Segundo a exposição de motivos do governo federal, o retorno da exigência de verificação dos dispositivos faria com que os caminhoneiros pagassem em “mais que duas vezes o valor pago até 2019, apenas para o atendimento de dispositivo legal, sem a prestação de serviços adicionais, com impactos sobre a renda desses profissionais”.

Augusta Brito, em seu voto, manteve o substitutivo aprovado pela Câmara dos Deputados que, sem alterar o mérito da medida, reverteu outras reduções da taxa propostas originalmente pela MP, que alcançavam também os etilômetros (bafômetros) e conjuntos maiores de cronotacógrafos (acima de 11 unidades), o que beneficiaria empresas com grandes frotas.

VEÍCULOS NOVOS

Também fica mantida no texto a criação de taxa para veículos novos, a ser paga pelas montadoras que atendam a regulamentação específica a fim de simplificar a aferição que, segundo o governo, seria equivalente à verificação subsequente.

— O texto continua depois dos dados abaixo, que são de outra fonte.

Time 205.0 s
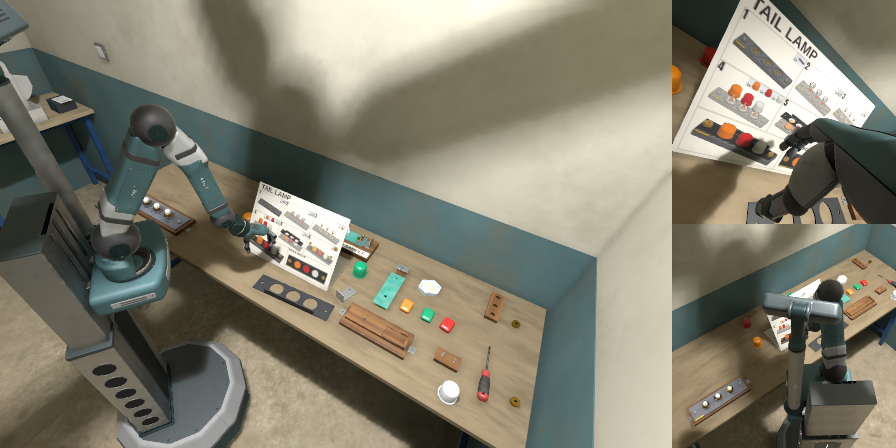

Conforme destacou a relatora, “os cronotacógrafos instalados em novos veículos já passaram por uma verificação inicial, realizada individualmente em todos os equipamentos, atendendo aos requisitos regulamentares. Nada mais natural, portanto, que as montadoras sejam autorizadas a realizar a verificação subsequente nos cronotacógrafos instalados nos novos veículos por ela produzidos, evitando, assim, que os adquirentes de veículos tenham que se deslocar a um Posto Autorizado de Cronotacógrafo e economizando, assim, os custos ocasionados por esse deslocamento”.

As informações são da Agência Senado.